This is a repository consisting of the scripts working as analysis tools based on Machine Learning for neuroimaging data. It's for academic purpose only.
- Change the path in the instance of Logger class to output results;
- Check the datasets.py for filename and label name or add new ones;
- Change the FILENAME and the self.X attribute in the instance of Data class in main.py to use different datasets, or even concatenate ones;
- Change the model class to instantiate to use different model.
- A new datasets module for data and label manipulation.
- Used fancy indexing to select data;
- Output indices as list for reuse.
- Added regression models;
- Plotted correlations between regression predictions and original y;
- Classification can now output feature weight vectors.
- Defined a Data class, its attributes include data name, feature matrix, label vector and list of features, its methods consists of preprocessing and split;
- Used ROC curve as one of the performance metrics;
- Defined model classes, their attributes include model instance, model name and grid search parameter settings.
- Feature selection methods, e.g. f-score, are not completely done;
- ROC curves of different models are not plotted on a single figure.

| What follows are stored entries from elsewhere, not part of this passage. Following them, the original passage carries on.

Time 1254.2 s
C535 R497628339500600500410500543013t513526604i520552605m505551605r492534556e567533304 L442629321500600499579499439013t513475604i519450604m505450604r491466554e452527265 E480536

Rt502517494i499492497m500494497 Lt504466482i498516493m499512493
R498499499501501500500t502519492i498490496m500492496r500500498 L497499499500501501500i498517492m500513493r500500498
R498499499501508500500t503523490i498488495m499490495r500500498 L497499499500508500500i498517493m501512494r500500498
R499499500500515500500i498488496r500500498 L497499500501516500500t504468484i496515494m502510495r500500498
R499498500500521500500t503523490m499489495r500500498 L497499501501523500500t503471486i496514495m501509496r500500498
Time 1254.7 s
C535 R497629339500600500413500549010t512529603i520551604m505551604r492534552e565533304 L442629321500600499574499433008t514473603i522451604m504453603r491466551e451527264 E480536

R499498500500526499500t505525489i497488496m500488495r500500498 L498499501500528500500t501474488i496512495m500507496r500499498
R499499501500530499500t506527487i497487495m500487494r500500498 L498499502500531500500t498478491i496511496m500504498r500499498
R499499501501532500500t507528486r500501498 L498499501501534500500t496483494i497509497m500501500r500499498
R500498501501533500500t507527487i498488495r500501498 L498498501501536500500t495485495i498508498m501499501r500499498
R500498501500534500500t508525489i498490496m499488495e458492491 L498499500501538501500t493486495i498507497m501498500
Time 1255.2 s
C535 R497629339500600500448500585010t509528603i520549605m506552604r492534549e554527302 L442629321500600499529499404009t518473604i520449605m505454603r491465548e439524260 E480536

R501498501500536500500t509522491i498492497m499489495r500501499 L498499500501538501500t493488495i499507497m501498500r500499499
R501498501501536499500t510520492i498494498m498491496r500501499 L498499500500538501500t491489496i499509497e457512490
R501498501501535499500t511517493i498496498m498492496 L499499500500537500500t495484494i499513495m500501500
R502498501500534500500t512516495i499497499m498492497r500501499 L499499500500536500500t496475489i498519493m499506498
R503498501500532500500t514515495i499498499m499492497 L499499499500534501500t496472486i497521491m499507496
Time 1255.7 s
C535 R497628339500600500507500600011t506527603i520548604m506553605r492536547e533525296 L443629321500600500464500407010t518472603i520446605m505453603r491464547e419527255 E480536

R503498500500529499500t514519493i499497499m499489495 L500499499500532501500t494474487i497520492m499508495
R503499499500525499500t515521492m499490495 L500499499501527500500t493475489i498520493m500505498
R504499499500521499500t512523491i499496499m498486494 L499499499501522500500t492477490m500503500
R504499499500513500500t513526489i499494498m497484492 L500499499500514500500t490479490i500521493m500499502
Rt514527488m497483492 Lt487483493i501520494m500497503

- Separated data_acquisition and model_optimization from the original file;
- Used the label vectors from info.csv, avoiding creating too many datasets;
- Used plt.savefig to save figures generated.
- Still no new preprocessing method used;
- A file-to-file IO model remains to be figured out.
- Completed the integrated_rgs_model, with neg_mean_absolute_error as performance metric. Relevance vector regression (RVR) remains to be configured;
- Run on different datasets with 345 subjects;
- Run on concatenated features to obtain higher accuracy.
- Choose the right column to predict when using the regression models;
- It's not yet fully automated, thus it'd be better to modify the datasets manually;
- The accuracy is far from satisfactory, consider using different preprocessing methods.
Refactoring - add clf_models.py and rgs_models.py to reduce the amount of code in integrated.py; each *_models.py contains the model initialization and parameter settings for grid search.
In the last version there was a mistake in line 205, causing index-out-of-range error,
list_selected_features.append(list_features[2+i])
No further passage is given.